RAPHAËL MONTICELLI
Voici un texte de 2004. Préface d’une exposition collective organisée par l’association niçoise stArt, il comporte deux parties. La première, Avant-œuvre, donne les circonstances de sa rédaction. La seconde Musica Maestro ! appartient au genre littéraire du centon.
Comment ne pas être fasciné par la question de ce qui s’est passé « avant » ? C’est peut-être là que se forge tout à la fois la conscience historique et la conscience critique : qu’est-ce qui m’a précédé ? Qu’est-ce qui nous a précédés ? Qu’est-ce qui a précédé l’état actuel que je vois de cette situation, de cet objet ? Et la question est d’autant plus fascinante qu’en semble perdue la mémoire.
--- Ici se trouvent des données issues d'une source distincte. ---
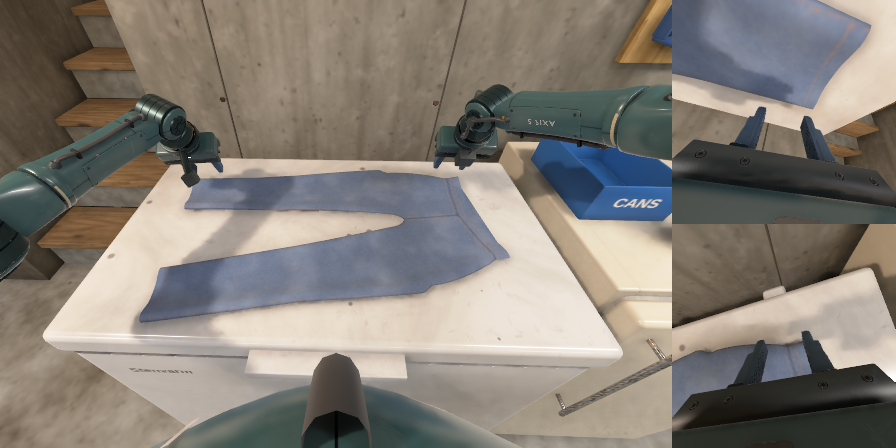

Ou la conscience.
Bien entendu, la question de ce qui viendra « après » ne manque pas non plus d’intérêt...Elle est peut-être plus troublante, à coup sûr moins saisissable, et, finalement, moins immédiatement utile, sauf à être saisie par le « projet » de comprendre/transformer le « maintenant »
Face aux oeuvres de l’art, la question de ce qui s’est passé « avant » revêt pour le spectateur toutes sortes d’aspects : l’avant concerne l’oeuvre ; mais il le concerne aussi lui : c’est son propre « avant » qu’il questionne. Dans les deux cas, les pistes sont multiples : toute une série de questions peut s’attacher à savoir ce qui a fait que sont réunis dans un même espace un objet et un spectateur. J’ai ainsi souvenir d’un groupe de personnes qui, grâce à la complicité bienveillante de directeur du château de Villeneuve, à Vence, s’était retrouvé face à la caisse qui avait transporté un Malévitch.... Avant que l’œuvre ne soit vue, dans ce lieu particulier, il y avait eu un travail social considérable qui n’apparaissait point tant dans la caisse elle même que dans les étiquettes, tampons, indications qui l’ornaient dans toutes les langues. Avant d’être là, installée à Vence, l’oeuvre avait circulé, était passée, et combien ! de main en main, de regard en regard. Tout un pan de l’histoire de l’art s’intéresse à ces questions qui nous apprennent beaucoup sur les oeuvres, sur leur conservation et leur diffusion, comme sur l’histoire et la géographie du goût. Et avant d’être devant l’oeuvre, où était le regardeur ? Par quels chemins est-il passé pour se retrouver là ? Quelles pistes a-t-il suivies, quelles balises, quels indices a-t-il déchiffrés ? Toute une partie de la sociologie a développé des approches de ces questions.
D’autres questions portent sur la recherche de ce qui vient avant l’oeuvre achevée, en faisant abstraction de ce qui s’est passé entre la fin du travail de l’artiste et la mise au regard du public. C’est tout un monde de questions qui s’ouvre à la recherche comme à l’imaginaire . Avant l’oeuvre ? On peut parler de la commande, de l’injonction, faite par un tiers, ou par l’artiste lui-même. On peut rechercher les cahiers de charges, plus ou moins explicitées. On peut explorer les ateliers, les outils, les matières, les matériaux, les savoirs, les tours de main, les postures, les attitudes, les gestes. On peut supposer les idées, les rêves, l’état d’esprit, les cheminements de toutes sortes. On peut se figurer les conditions matérielles dans lesquelles se trouvait l’artiste, on peut reconstruire son rapport aux autres, les bruits du dehors, la solidité du vent et du soleil, la qualité de la poussière, la musicalité de l’air... J’ai souvenir de ces élèves de classe de maternelle qui visitaient une exposition à la Villa Arson... Face à un Hartung, j’avais demandé aux enfants de reproduire la façon dont le peintre avait dû bouger pour faire son tableau... Dans une sorte de chorégraphie spontanée, entraînés les uns par les autres, ils se sont mis à tourner sur eux-mêmes... et à tomber.